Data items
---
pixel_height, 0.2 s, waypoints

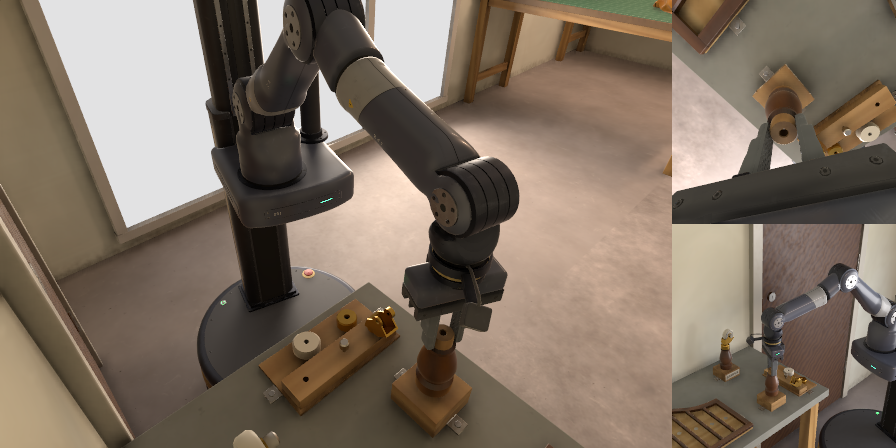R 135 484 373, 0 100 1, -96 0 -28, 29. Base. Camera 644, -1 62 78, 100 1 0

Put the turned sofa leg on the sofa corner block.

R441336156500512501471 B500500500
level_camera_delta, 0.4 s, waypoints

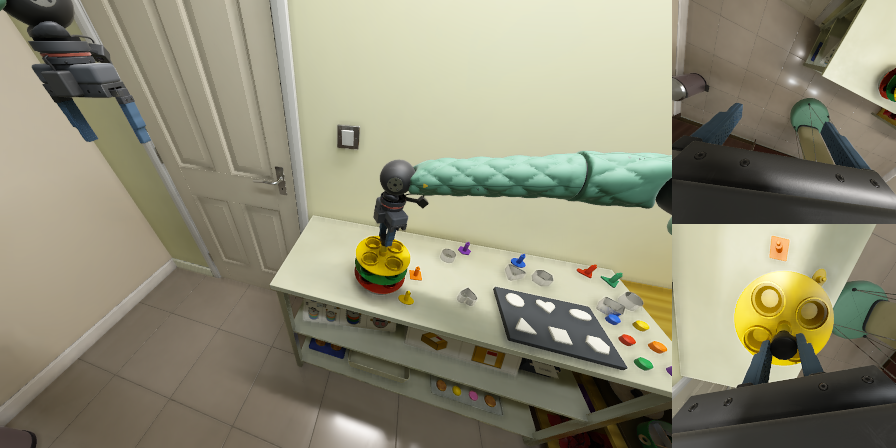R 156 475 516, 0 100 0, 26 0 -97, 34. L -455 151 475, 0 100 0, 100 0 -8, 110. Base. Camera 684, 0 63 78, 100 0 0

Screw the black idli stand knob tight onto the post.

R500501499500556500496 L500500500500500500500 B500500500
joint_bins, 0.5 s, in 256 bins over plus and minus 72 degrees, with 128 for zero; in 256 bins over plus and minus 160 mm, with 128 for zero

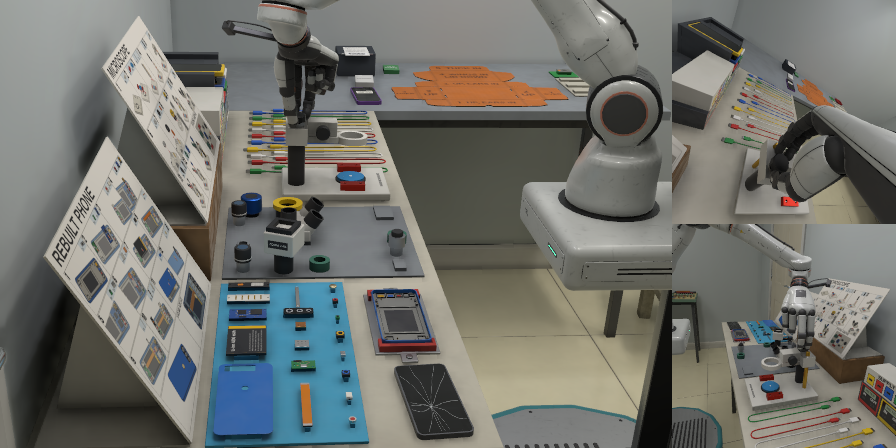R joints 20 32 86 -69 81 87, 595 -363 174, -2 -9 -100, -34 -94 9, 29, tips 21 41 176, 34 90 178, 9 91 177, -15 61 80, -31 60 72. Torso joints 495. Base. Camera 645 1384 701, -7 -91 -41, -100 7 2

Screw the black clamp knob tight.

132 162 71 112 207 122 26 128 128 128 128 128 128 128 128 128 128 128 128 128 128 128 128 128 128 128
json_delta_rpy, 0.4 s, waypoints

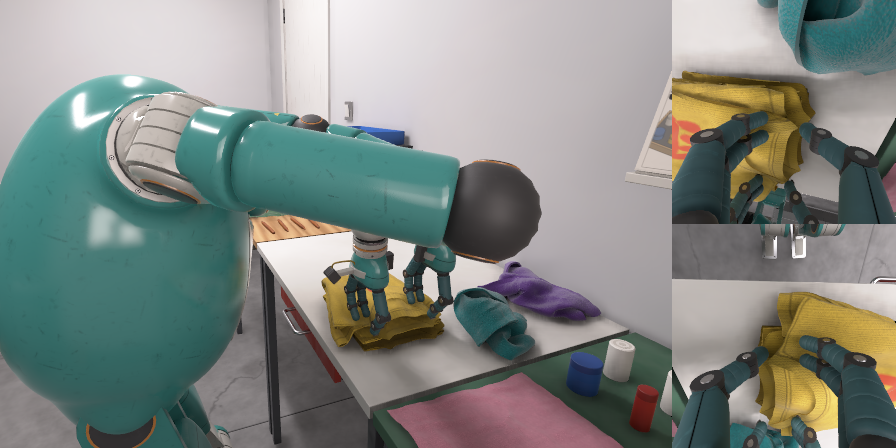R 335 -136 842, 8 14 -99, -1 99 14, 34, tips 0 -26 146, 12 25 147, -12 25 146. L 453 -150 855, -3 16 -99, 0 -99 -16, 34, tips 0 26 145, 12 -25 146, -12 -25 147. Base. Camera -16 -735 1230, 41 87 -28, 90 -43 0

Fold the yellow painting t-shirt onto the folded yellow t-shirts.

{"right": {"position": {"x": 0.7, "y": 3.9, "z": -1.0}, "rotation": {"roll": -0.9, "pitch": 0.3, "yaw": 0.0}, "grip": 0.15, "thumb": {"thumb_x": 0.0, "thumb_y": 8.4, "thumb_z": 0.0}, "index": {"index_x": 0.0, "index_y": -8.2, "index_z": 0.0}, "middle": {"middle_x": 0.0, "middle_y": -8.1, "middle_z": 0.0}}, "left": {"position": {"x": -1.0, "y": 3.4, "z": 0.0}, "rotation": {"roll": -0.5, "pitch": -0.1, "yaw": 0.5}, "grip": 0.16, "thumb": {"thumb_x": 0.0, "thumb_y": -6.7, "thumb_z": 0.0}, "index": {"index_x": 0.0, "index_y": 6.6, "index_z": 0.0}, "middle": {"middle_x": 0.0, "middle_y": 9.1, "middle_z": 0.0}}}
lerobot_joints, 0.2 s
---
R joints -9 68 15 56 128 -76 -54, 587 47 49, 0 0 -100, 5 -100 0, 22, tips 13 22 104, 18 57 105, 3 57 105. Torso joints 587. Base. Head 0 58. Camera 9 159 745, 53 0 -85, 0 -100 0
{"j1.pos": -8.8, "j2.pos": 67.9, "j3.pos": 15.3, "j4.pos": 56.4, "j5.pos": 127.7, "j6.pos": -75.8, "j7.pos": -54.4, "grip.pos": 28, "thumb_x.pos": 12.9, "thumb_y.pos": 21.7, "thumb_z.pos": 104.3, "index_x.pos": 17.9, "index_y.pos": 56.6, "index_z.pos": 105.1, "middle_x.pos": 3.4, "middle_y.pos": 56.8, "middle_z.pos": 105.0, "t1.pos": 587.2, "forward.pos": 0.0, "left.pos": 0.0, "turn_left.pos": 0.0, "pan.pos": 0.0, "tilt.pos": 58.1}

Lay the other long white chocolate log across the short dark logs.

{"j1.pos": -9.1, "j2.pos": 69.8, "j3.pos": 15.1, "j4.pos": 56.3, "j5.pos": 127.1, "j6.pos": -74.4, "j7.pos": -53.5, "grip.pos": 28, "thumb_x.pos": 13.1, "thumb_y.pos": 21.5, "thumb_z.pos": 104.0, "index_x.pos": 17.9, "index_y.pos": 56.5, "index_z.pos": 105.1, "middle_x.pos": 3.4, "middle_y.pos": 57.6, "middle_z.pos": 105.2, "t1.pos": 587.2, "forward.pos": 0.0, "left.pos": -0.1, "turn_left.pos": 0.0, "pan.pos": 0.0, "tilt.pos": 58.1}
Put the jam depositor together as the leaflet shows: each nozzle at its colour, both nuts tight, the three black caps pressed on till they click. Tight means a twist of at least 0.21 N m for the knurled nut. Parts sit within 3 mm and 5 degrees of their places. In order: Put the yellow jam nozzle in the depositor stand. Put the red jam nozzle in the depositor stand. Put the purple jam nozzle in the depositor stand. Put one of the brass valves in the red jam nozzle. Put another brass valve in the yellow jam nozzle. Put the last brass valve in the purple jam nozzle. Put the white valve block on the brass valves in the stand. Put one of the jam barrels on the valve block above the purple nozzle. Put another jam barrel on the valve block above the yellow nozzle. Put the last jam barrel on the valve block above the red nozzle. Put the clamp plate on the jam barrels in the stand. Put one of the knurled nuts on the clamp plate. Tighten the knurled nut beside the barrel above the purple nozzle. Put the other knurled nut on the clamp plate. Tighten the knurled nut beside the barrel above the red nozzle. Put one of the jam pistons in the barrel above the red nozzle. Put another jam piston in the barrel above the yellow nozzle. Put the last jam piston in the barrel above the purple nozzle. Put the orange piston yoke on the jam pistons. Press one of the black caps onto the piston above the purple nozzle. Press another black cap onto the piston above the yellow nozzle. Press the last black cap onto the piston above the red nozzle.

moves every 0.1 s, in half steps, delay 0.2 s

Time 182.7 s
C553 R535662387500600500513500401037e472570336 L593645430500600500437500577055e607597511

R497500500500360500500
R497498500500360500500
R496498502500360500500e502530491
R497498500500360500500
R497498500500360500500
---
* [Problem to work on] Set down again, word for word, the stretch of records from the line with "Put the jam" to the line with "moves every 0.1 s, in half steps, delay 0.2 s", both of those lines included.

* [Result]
Put the jam depositor together as the leaflet shows: each nozzle at its colour, both nuts tight, the three black caps pressed on till they click. Tight means a twist of at least 0.21 N m for the knurled nut. Parts sit within 3 mm and 5 degrees of their places. In order: Put the yellow jam nozzle in the depositor stand. Put the red jam nozzle in the depositor stand. Put the purple jam nozzle in the depositor stand. Put one of the brass valves in the red jam nozzle. Put another brass valve in the yellow jam nozzle. Put the last brass valve in the purple jam nozzle. Put the white valve block on the brass valves in the stand. Put one of the jam barrels on the valve block above the purple nozzle. Put another jam barrel on the valve block above the yellow nozzle. Put the last jam barrel on the valve block above the red nozzle. Put the clamp plate on the jam barrels in the stand. Put one of the knurled nuts on the clamp plate. Tighten the knurled nut beside the barrel above the purple nozzle. Put the other knurled nut on the clamp plate. Tighten the knurled nut beside the barrel above the red nozzle. Put one of the jam pistons in the barrel above the red nozzle. Put another jam piston in the barrel above the yellow nozzle. Put the last jam piston in the barrel above the purple nozzle. Put the orange piston yoke on the jam pistons. Press one of the black caps onto the piston above the purple nozzle. Press another black cap onto the piston above the yellow nozzle. Press the last black cap onto the piston above the red nozzle.

moves every 0.1 s, in half steps, delay 0.2 s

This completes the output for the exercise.